Safe Harbor Statement: This document contains forward-looking statements within the meaning of Section 27A of the Securities Act of 1933 and Section 21E of the Securities Act of 1934 that are based upon current expectations or beliefs, as well as a number of assumptions about future events. Although we believe that the





expectations and assumptions upon which they are based are reasonable, we can give no assurance that such expectations and assumptions will prove to have been correct. Some of these uncertainties include, without limitation, the company's ability to perform under existing contracts or to procure future contracts.
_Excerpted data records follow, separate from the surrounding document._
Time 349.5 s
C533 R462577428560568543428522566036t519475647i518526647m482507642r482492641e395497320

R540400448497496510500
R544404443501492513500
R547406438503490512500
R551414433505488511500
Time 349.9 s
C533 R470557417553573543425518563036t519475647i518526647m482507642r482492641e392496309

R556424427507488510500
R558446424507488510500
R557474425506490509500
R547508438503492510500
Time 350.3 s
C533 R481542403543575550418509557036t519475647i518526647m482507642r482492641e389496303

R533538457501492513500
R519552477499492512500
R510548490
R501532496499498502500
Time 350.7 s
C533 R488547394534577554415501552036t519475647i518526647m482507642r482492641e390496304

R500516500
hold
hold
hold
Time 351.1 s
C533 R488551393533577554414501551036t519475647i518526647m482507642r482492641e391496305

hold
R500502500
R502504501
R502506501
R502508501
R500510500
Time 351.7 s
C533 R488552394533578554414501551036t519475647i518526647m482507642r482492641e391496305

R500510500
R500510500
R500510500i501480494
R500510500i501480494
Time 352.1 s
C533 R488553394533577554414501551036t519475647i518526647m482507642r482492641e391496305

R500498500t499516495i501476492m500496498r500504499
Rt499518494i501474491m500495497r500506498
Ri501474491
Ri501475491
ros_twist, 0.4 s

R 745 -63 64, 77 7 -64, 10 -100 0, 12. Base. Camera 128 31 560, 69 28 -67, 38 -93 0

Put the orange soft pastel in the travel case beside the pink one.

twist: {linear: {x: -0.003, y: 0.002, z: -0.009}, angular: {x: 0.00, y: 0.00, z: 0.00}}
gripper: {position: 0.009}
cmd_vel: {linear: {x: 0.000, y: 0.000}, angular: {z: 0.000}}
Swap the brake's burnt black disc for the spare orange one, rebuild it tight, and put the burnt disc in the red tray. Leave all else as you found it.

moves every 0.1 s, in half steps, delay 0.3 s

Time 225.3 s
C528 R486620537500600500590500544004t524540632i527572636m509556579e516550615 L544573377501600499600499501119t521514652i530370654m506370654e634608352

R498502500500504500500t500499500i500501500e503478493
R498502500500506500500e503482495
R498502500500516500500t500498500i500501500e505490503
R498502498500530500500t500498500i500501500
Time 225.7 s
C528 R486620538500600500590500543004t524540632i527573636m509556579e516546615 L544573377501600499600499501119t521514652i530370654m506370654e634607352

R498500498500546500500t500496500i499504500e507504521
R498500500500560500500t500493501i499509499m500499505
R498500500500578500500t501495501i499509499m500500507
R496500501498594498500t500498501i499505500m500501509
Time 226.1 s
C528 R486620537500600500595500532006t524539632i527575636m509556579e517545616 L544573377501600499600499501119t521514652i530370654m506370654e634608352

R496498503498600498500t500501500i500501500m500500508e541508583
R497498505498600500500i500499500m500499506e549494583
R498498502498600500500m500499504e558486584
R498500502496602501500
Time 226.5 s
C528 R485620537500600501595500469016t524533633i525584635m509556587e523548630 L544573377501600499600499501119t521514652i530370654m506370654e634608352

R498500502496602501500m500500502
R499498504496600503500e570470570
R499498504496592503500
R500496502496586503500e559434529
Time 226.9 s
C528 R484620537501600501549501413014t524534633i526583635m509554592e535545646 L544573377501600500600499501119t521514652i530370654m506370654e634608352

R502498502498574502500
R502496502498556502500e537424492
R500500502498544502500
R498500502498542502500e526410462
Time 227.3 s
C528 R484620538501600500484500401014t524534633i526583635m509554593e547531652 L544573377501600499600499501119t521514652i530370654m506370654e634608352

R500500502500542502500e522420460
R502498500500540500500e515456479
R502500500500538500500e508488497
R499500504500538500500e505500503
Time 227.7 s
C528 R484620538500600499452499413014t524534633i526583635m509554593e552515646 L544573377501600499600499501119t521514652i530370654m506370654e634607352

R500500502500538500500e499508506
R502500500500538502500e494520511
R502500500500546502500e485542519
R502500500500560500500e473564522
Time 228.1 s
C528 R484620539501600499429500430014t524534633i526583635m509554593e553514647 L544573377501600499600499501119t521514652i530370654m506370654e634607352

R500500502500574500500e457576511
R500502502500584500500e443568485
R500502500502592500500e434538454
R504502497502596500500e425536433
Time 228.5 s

The reader is cautioned not to put undue reliance on these forward-looking statements, as these statements are subject to numerous factors and uncertainties, including without limitation, successful implementation of our business strategy and competition, any of which may cause actual results to differ materially from those described in the statements. We undertake no obligation and do not intend to update, revise or otherwise publicly release any revisions to these forward-looking statements to reflect events or circumstances after the date hereof or to reflect the occurrence of any unanticipated events. Although we believe that our expectations are based on reasonable assumptions, we can give no assurance that our expectations will materialize. Many factors could cause actual results to differ materially from our forward-looking statements.